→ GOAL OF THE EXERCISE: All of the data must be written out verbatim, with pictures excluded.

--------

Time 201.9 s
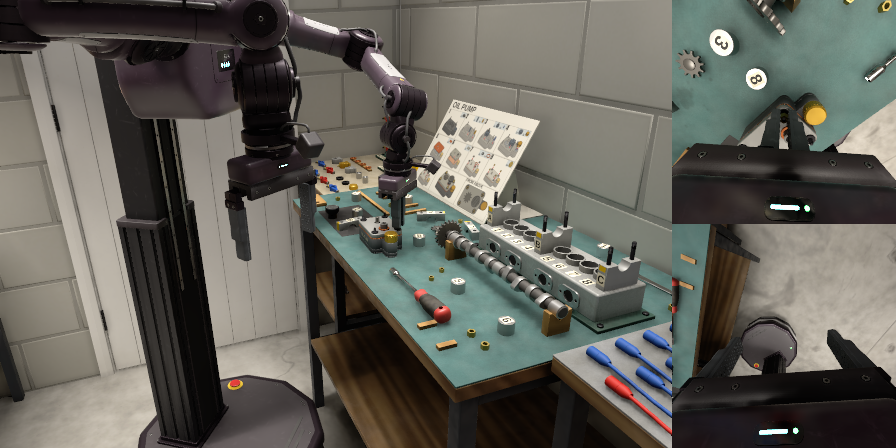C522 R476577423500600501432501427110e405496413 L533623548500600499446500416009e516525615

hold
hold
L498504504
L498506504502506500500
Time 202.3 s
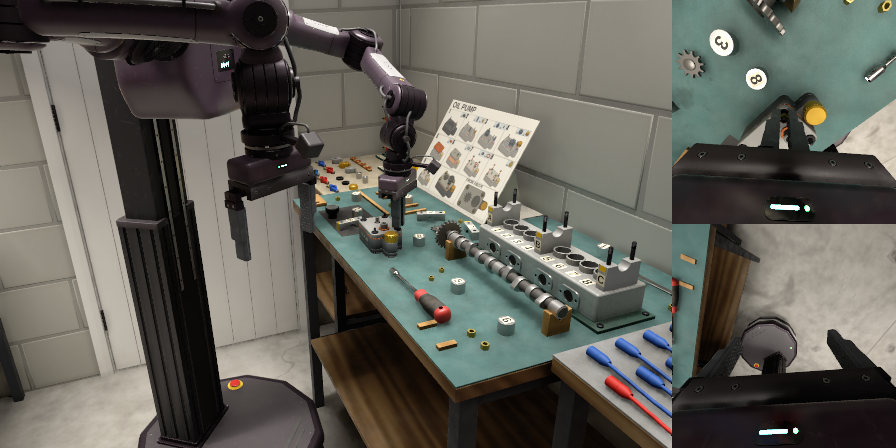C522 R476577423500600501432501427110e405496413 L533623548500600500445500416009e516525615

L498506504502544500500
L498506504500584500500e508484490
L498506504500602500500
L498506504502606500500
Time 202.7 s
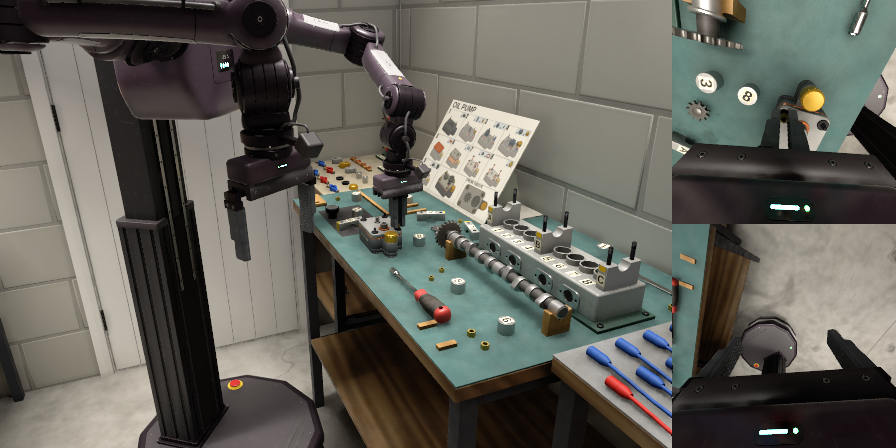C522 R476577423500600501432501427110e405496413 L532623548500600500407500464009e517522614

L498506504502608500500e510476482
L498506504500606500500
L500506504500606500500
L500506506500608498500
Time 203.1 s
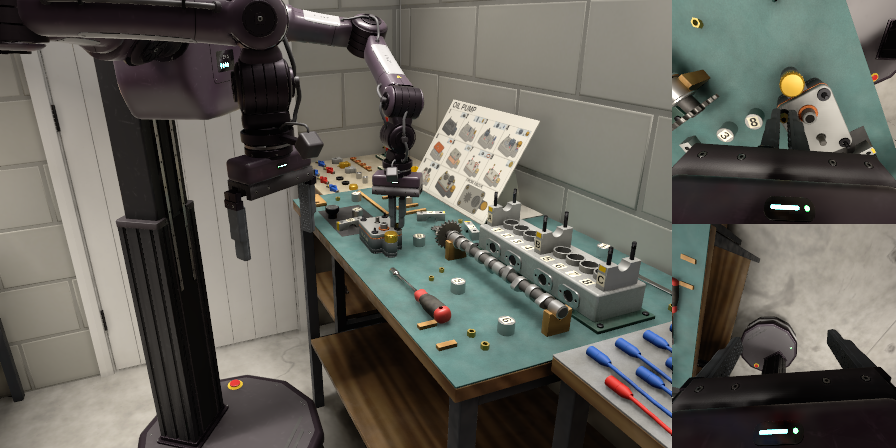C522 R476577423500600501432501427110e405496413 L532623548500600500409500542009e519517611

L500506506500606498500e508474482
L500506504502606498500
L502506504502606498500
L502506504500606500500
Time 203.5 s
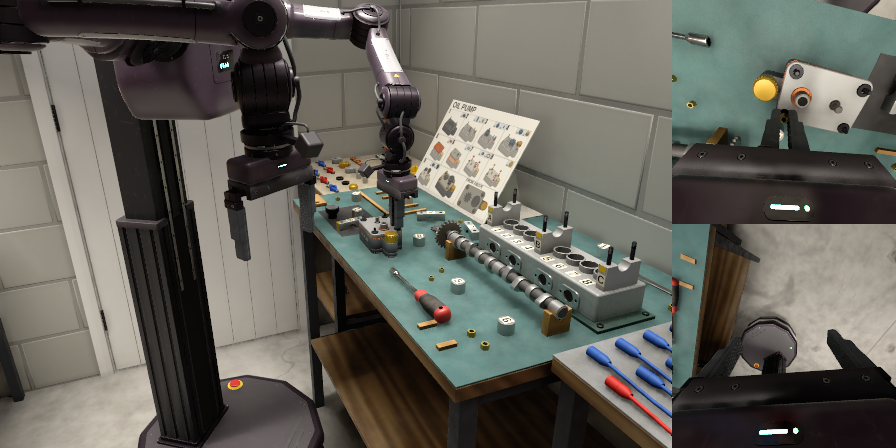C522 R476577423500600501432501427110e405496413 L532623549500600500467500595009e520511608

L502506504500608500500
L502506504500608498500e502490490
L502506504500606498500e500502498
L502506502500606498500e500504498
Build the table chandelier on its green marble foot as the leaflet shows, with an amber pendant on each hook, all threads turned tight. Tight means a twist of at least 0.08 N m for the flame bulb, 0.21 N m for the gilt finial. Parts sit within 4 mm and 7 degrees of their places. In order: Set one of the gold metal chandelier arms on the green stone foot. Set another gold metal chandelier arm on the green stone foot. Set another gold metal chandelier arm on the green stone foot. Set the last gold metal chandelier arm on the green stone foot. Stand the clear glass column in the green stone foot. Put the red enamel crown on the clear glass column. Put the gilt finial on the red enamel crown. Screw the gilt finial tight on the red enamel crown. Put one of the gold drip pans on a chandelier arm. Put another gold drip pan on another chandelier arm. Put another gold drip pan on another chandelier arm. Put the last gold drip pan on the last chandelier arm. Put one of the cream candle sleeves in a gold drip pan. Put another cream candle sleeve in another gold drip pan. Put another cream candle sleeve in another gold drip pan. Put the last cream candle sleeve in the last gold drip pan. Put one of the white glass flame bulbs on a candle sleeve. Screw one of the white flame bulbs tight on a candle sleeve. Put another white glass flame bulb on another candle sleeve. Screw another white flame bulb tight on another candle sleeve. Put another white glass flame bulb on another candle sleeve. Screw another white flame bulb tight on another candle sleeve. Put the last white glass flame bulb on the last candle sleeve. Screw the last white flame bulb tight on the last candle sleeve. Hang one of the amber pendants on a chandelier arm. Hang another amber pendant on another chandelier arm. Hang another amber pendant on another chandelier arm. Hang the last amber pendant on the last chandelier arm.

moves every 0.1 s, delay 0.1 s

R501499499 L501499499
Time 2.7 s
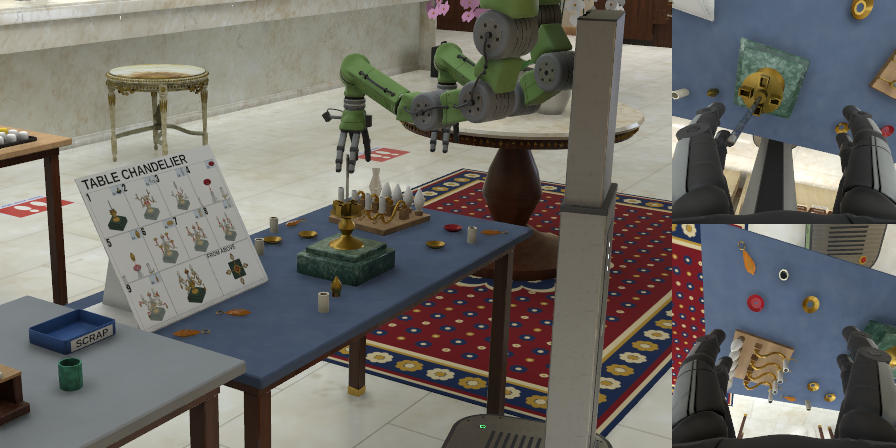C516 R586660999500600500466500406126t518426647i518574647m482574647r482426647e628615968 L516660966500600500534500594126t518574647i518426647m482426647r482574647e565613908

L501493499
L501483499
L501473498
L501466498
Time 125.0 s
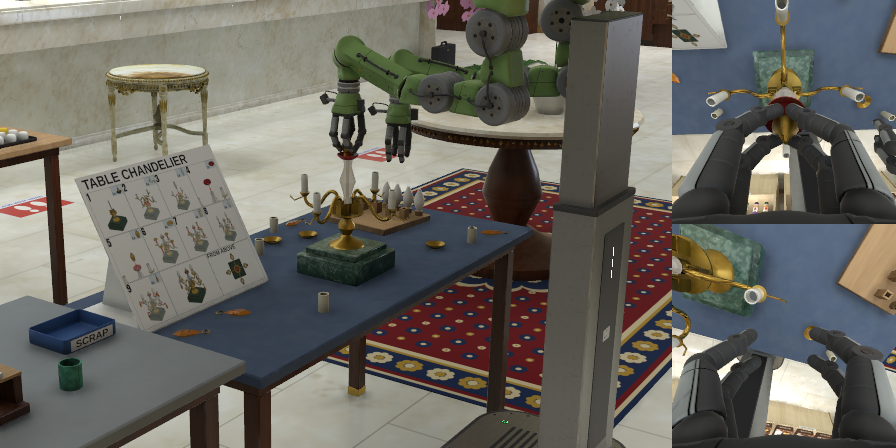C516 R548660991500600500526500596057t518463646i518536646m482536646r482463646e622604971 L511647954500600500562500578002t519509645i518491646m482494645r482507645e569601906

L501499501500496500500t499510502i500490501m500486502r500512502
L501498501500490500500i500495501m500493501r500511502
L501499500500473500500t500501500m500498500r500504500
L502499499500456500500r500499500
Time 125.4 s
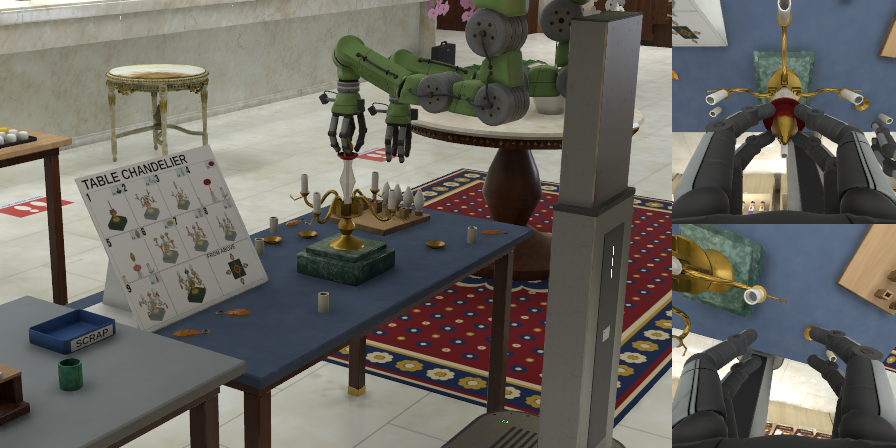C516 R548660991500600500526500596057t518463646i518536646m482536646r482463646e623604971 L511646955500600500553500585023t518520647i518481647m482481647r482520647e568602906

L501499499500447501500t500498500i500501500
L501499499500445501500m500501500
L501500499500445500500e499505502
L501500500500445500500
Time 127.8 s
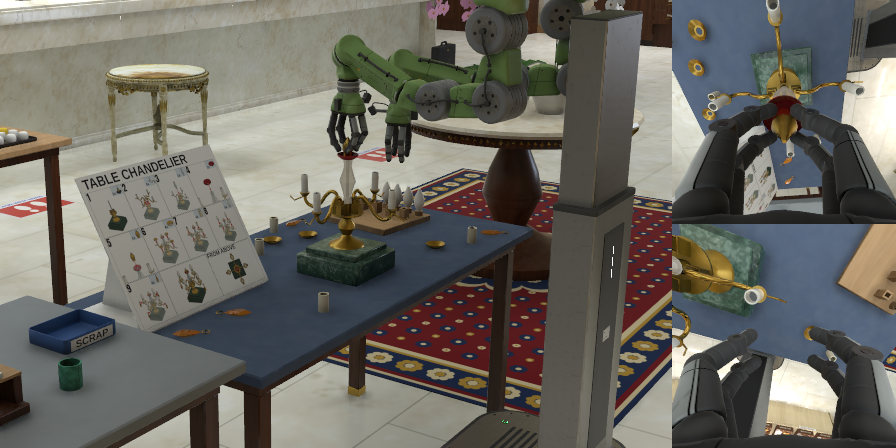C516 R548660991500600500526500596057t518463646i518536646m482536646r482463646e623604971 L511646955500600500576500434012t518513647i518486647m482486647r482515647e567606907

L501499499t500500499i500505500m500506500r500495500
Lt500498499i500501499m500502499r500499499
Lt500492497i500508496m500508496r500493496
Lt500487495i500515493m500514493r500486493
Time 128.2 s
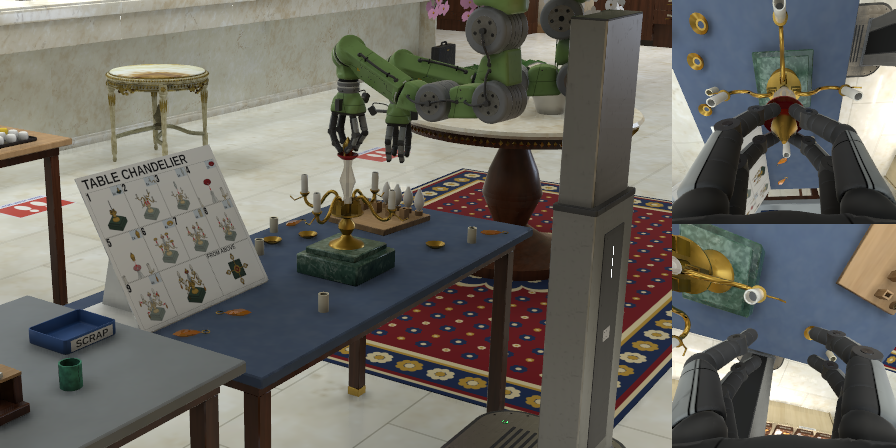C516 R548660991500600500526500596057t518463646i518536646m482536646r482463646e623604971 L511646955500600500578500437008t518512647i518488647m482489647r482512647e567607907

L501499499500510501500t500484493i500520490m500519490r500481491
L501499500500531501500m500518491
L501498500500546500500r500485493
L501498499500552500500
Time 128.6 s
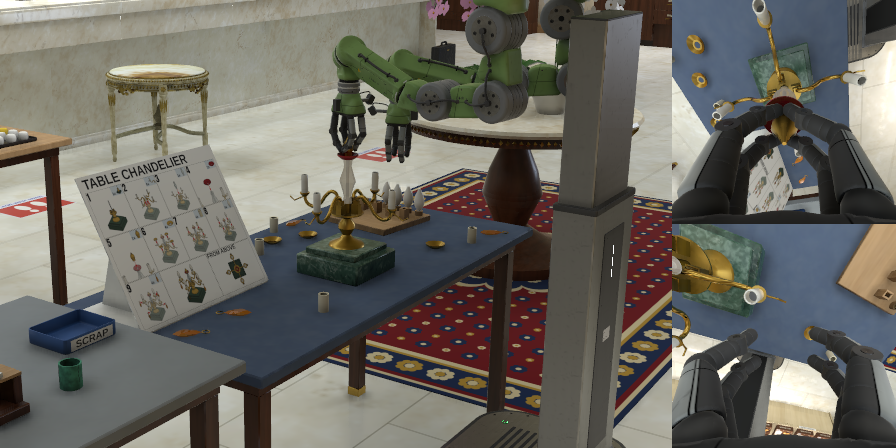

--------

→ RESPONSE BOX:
Time 201.9 s
C522 R476577423500600501432501427110e405496413 L533623548500600499446500416009e516525615

hold
hold
L498504504
L498506504502506500500
Time 202.3 s
C522 R476577423500600501432501427110e405496413 L533623548500600500445500416009e516525615

L498506504502544500500
L498506504500584500500e508484490
L498506504500602500500
L498506504502606500500
Time 202.7 s
C522 R476577423500600501432501427110e405496413 L532623548500600500407500464009e517522614

L498506504502608500500e510476482
L498506504500606500500
L500506504500606500500
L500506506500608498500
Time 203.1 s
C522 R476577423500600501432501427110e405496413 L532623548500600500409500542009e519517611

L500506506500606498500e508474482
L500506504502606498500
L502506504502606498500
L502506504500606500500
Time 203.5 s
C522 R476577423500600501432501427110e405496413 L532623549500600500467500595009e520511608

L502506504500608500500
L502506504500608498500e502490490
L502506504500606498500e500502498
L502506502500606498500e500504498
Build the table chandelier on its green marble foot as the leaflet shows, with an amber pendant on each hook, all threads turned tight. Tight means a twist of at least 0.08 N m for the flame bulb, 0.21 N m for the gilt finial. Parts sit within 4 mm and 7 degrees of their places. In order: Set one of the gold metal chandelier arms on the green stone foot. Set another gold metal chandelier arm on the green stone foot. Set another gold metal chandelier arm on the green stone foot. Set the last gold metal chandelier arm on the green stone foot. Stand the clear glass column in the green stone foot. Put the red enamel crown on the clear glass column. Put the gilt finial on the red enamel crown. Screw the gilt finial tight on the red enamel crown. Put one of the gold drip pans on a chandelier arm. Put another gold drip pan on another chandelier arm. Put another gold drip pan on another chandelier arm. Put the last gold drip pan on the last chandelier arm. Put one of the cream candle sleeves in a gold drip pan. Put another cream candle sleeve in another gold drip pan. Put another cream candle sleeve in another gold drip pan. Put the last cream candle sleeve in the last gold drip pan. Put one of the white glass flame bulbs on a candle sleeve. Screw one of the white flame bulbs tight on a candle sleeve. Put another white glass flame bulb on another candle sleeve. Screw another white flame bulb tight on another candle sleeve. Put another white glass flame bulb on another candle sleeve. Screw another white flame bulb tight on another candle sleeve. Put the last white glass flame bulb on the last candle sleeve. Screw the last white flame bulb tight on the last candle sleeve. Hang one of the amber pendants on a chandelier arm. Hang another amber pendant on another chandelier arm. Hang another amber pendant on another chandelier arm. Hang the last amber pendant on the last chandelier arm.

moves every 0.1 s, delay 0.1 s

R501499499 L501499499
Time 2.7 s
C516 R586660999500600500466500406126t518426647i518574647m482574647r482426647e628615968 L516660966500600500534500594126t518574647i518426647m482426647r482574647e565613908

L501493499
L501483499
L501473498
L501466498
Time 125.0 s
C516 R548660991500600500526500596057t518463646i518536646m482536646r482463646e622604971 L511647954500600500562500578002t519509645i518491646m482494645r482507645e569601906

L501499501500496500500t499510502i500490501m500486502r500512502
L501498501500490500500i500495501m500493501r500511502
L501499500500473500500t500501500m500498500r500504500
L502499499500456500500r500499500
Time 125.4 s
C516 R548660991500600500526500596057t518463646i518536646m482536646r482463646e623604971 L511646955500600500553500585023t518520647i518481647m482481647r482520647e568602906

L501499499500447501500t500498500i500501500
L501499499500445501500m500501500
L501500499500445500500e499505502
L501500500500445500500
Time 127.8 s
C516 R548660991500600500526500596057t518463646i518536646m482536646r482463646e623604971 L511646955500600500576500434012t518513647i518486647m482486647r482515647e567606907

L501499499t500500499i500505500m500506500r500495500
Lt500498499i500501499m500502499r500499499
Lt500492497i500508496m500508496r500493496
Lt500487495i500515493m500514493r500486493
Time 128.2 s
C516 R548660991500600500526500596057t518463646i518536646m482536646r482463646e623604971 L511646955500600500578500437008t518512647i518488647m482489647r482512647e567607907

L501499499500510501500t500484493i500520490m500519490r500481491
L501499500500531501500m500518491
L501498500500546500500r500485493
L501498499500552500500
Time 128.6 s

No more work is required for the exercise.